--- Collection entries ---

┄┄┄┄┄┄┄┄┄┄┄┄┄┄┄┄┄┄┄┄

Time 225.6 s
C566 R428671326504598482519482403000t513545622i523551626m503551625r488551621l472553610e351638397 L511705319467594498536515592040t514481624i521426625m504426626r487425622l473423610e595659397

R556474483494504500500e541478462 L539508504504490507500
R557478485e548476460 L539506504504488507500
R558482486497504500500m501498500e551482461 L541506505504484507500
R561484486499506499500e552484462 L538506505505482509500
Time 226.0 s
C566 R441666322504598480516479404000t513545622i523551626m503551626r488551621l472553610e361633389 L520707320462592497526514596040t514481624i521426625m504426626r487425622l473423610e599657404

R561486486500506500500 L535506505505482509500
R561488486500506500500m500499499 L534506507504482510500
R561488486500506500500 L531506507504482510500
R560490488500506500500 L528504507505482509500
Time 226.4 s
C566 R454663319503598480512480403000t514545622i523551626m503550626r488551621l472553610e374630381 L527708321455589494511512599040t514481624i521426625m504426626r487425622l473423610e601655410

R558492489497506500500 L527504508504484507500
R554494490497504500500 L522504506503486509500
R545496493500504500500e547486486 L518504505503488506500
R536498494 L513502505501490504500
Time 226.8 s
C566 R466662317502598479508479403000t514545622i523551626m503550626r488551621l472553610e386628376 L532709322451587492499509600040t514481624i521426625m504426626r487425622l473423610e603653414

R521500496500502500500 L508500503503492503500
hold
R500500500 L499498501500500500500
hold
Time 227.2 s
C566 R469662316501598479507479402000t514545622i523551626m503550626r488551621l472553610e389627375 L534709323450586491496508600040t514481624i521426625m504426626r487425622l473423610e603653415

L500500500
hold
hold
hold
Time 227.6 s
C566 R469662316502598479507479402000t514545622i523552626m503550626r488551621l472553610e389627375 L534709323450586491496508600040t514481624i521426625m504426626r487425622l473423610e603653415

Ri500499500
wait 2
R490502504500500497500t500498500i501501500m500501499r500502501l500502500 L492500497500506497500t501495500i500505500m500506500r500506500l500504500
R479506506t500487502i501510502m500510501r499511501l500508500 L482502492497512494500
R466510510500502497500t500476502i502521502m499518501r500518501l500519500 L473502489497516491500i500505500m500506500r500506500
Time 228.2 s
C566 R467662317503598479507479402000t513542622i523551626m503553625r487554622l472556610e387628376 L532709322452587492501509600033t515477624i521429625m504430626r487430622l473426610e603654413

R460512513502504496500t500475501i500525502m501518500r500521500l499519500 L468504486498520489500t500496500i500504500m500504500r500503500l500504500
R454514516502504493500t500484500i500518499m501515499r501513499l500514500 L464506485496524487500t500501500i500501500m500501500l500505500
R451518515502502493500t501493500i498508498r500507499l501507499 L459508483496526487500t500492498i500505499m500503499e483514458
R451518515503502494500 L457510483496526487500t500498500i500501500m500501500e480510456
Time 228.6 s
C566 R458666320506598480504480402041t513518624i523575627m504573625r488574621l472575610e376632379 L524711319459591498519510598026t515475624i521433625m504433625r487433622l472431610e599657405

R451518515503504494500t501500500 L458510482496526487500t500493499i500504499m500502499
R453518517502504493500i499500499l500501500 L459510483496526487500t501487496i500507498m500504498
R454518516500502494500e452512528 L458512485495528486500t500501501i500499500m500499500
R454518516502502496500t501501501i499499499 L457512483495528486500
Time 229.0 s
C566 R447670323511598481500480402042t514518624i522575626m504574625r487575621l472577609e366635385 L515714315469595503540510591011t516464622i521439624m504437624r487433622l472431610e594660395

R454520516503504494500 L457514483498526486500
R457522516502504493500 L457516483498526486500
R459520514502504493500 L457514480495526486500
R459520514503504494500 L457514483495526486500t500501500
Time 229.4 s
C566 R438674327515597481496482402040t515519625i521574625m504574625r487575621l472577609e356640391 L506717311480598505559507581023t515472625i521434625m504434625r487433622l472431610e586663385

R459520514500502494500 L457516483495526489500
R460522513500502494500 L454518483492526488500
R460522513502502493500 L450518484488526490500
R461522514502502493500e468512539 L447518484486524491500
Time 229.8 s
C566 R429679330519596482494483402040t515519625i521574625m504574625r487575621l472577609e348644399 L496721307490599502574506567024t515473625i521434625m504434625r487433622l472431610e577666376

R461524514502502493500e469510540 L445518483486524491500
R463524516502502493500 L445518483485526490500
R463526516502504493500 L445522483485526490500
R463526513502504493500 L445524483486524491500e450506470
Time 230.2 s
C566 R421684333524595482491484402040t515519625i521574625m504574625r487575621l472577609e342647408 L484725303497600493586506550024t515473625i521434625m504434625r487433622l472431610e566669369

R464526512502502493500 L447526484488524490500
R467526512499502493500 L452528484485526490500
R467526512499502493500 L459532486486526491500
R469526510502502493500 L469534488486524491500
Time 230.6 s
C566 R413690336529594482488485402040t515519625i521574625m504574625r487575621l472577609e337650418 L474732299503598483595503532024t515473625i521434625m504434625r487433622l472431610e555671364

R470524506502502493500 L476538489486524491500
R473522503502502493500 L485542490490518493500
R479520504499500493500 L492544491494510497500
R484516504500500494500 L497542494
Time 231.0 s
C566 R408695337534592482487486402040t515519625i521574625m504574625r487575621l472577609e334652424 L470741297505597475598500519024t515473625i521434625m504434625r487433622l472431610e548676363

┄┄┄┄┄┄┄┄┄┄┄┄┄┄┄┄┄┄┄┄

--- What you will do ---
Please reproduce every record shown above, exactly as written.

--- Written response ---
Time 225.6 s
C566 R428671326504598482519482403000t513545622i523551626m503551625r488551621l472553610e351638397 L511705319467594498536515592040t514481624i521426625m504426626r487425622l473423610e595659397

R556474483494504500500e541478462 L539508504504490507500
R557478485e548476460 L539506504504488507500
R558482486497504500500m501498500e551482461 L541506505504484507500
R561484486499506499500e552484462 L538506505505482509500
Time 226.0 s
C566 R441666322504598480516479404000t513545622i523551626m503551626r488551621l472553610e361633389 L520707320462592497526514596040t514481624i521426625m504426626r487425622l473423610e599657404

R561486486500506500500 L535506505505482509500
R561488486500506500500m500499499 L534506507504482510500
R561488486500506500500 L531506507504482510500
R560490488500506500500 L528504507505482509500
Time 226.4 s
C566 R454663319503598480512480403000t514545622i523551626m503550626r488551621l472553610e374630381 L527708321455589494511512599040t514481624i521426625m504426626r487425622l473423610e601655410

R558492489497506500500 L527504508504484507500
R554494490497504500500 L522504506503486509500
R545496493500504500500e547486486 L518504505503488506500
R536498494 L513502505501490504500
Time 226.8 s
C566 R466662317502598479508479403000t514545622i523551626m503550626r488551621l472553610e386628376 L532709322451587492499509600040t514481624i521426625m504426626r487425622l473423610e603653414

R521500496500502500500 L508500503503492503500
hold
R500500500 L499498501500500500500
hold
Time 227.2 s
C566 R469662316501598479507479402000t514545622i523551626m503550626r488551621l472553610e389627375 L534709323450586491496508600040t514481624i521426625m504426626r487425622l473423610e603653415

L500500500
hold
hold
hold
Time 227.6 s
C566 R469662316502598479507479402000t514545622i523552626m503550626r488551621l472553610e389627375 L534709323450586491496508600040t514481624i521426625m504426626r487425622l473423610e603653415

Ri500499500
wait 2
R490502504500500497500t500498500i501501500m500501499r500502501l500502500 L492500497500506497500t501495500i500505500m500506500r500506500l500504500
R479506506t500487502i501510502m500510501r499511501l500508500 L482502492497512494500
R466510510500502497500t500476502i502521502m499518501r500518501l500519500 L473502489497516491500i500505500m500506500r500506500
Time 228.2 s
C566 R467662317503598479507479402000t513542622i523551626m503553625r487554622l472556610e387628376 L532709322452587492501509600033t515477624i521429625m504430626r487430622l473426610e603654413

R460512513502504496500t500475501i500525502m501518500r500521500l499519500 L468504486498520489500t500496500i500504500m500504500r500503500l500504500
R454514516502504493500t500484500i500518499m501515499r501513499l500514500 L464506485496524487500t500501500i500501500m500501500l500505500
R451518515502502493500t501493500i498508498r500507499l501507499 L459508483496526487500t500492498i500505499m500503499e483514458
R451518515503502494500 L457510483496526487500t500498500i500501500m500501500e480510456
Time 228.6 s
C566 R458666320506598480504480402041t513518624i523575627m504573625r488574621l472575610e376632379 L524711319459591498519510598026t515475624i521433625m504433625r487433622l472431610e599657405

R451518515503504494500t501500500 L458510482496526487500t500493499i500504499m500502499
R453518517502504493500i499500499l500501500 L459510483496526487500t501487496i500507498m500504498
R454518516500502494500e452512528 L458512485495528486500t500501501i500499500m500499500
R454518516502502496500t501501501i499499499 L457512483495528486500
Time 229.0 s
C566 R447670323511598481500480402042t514518624i522575626m504574625r487575621l472577609e366635385 L515714315469595503540510591011t516464622i521439624m504437624r487433622l472431610e594660395

R454520516503504494500 L457514483498526486500
R457522516502504493500 L457516483498526486500
R459520514502504493500 L457514480495526486500
R459520514503504494500 L457514483495526486500t500501500
Time 229.4 s
C566 R438674327515597481496482402040t515519625i521574625m504574625r487575621l472577609e356640391 L506717311480598505559507581023t515472625i521434625m504434625r487433622l472431610e586663385

R459520514500502494500 L457516483495526489500
R460522513500502494500 L454518483492526488500
R460522513502502493500 L450518484488526490500
R461522514502502493500e468512539 L447518484486524491500
Time 229.8 s
C566 R429679330519596482494483402040t515519625i521574625m504574625r487575621l472577609e348644399 L496721307490599502574506567024t515473625i521434625m504434625r487433622l472431610e577666376

R461524514502502493500e469510540 L445518483486524491500
R463524516502502493500 L445518483485526490500
R463526516502504493500 L445522483485526490500
R463526513502504493500 L445524483486524491500e450506470
Time 230.2 s
C566 R421684333524595482491484402040t515519625i521574625m504574625r487575621l472577609e342647408 L484725303497600493586506550024t515473625i521434625m504434625r487433622l472431610e566669369

R464526512502502493500 L447526484488524490500
R467526512499502493500 L452528484485526490500
R467526512499502493500 L459532486486526491500
R469526510502502493500 L469534488486524491500
Time 230.6 s
C566 R413690336529594482488485402040t515519625i521574625m504574625r487575621l472577609e337650418 L474732299503598483595503532024t515473625i521434625m504434625r487433622l472431610e555671364

R470524506502502493500 L476538489486524491500
R473522503502502493500 L485542490490518493500
R479520504499500493500 L492544491494510497500
R484516504500500494500 L497542494
Time 231.0 s
C566 R408695337534592482487486402040t515519625i521574625m504574625r487575621l472577609e334652424 L470741297505597475598500519024t515473625i521434625m504434625r487433622l472431610e548676363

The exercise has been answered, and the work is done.